Kafka deserialization of messages that have `datacontenttype=application/json` is inconsistent between structured and binary encodings
alexec opened this issue · 2 comments
alexec commented
Consider the following 2 tests:
package com.intuit.event.gateway.ingestor.rest.services.eventsources;
import static org.junit.jupiter.api.Assertions.*;
import io.cloudevents.jackson.JsonCloudEventData;
import io.cloudevents.kafka.CloudEventDeserializer;
import java.nio.charset.StandardCharsets;
import org.apache.kafka.common.header.internals.RecordHeaders;
import org.junit.jupiter.api.Test;
class KafkaEventSourcesTest {
@Test
void binaryEncoding() {
try (var d = new CloudEventDeserializer()) {
var h = new RecordHeaders();
h.add("ce_specversion", "1.0".getBytes());
h.add("ce_type", "test".getBytes());
h.add("ce_source", "my-source".getBytes());
h.add("ce_id", "my-id".getBytes());
h.add("ce_datacontenttype", "application/json".getBytes());
var e = d.deserialize("", h, "{}".getBytes(StandardCharsets.UTF_8));
assertInstanceOf(JsonCloudEventData.class, e.getData());
}
}
@Test
void structuredEncoding() {
try (var d = new CloudEventDeserializer()) {
var h = new RecordHeaders();
h.add("content-type", "application/cloudevents+json".getBytes());
var e = d.deserialize("", h, ("{" +
"\"specversion\":\"1.0\"," +
"\"type\":\"test\"," +
"\"source\":\"my-source\"," +
"\"id\":\"my-id\"," +
"\"datacontentype\":\"application/json\"," +
"\"data\":\"invalid-json\"" +
"}").getBytes(StandardCharsets.UTF_8));
assertInstanceOf(JsonCloudEventData.class, e.getData());
}
}
}
They should both pass. Yet the first one fails and the second one passes.
How come? Why this inconsintency? Why don't we get JsonCloudEventData
for both?
pierDipi commented
That's because, in general, the SDK doesn't inspect or deserialize data (if we don't need to).

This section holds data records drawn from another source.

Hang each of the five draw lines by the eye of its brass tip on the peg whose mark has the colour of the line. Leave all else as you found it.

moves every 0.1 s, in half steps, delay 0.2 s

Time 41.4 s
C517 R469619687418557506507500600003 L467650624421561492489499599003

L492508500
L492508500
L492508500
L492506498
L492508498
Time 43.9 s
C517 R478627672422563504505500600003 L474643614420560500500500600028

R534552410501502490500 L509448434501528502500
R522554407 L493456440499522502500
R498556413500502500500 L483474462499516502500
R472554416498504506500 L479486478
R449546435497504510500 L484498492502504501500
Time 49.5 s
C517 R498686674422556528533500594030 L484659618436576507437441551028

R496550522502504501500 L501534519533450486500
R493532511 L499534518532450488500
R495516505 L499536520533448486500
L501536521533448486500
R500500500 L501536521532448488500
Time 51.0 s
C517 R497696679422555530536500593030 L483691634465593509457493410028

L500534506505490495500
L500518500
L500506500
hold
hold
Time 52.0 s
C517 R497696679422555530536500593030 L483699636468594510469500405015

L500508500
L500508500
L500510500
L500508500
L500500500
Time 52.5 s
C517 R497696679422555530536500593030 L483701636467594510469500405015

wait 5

you get a JsonCloudEventData
object only when cloudevents attributes are in a JSON (aka JSON structured format + a JSON datacontentype) and it is mainly to optimze the fact that otherwise we would force users to double deserialize JSONs (one time to extract CE attributes and one second time to deserialize the JSON data).
alexec commented
That answers my question.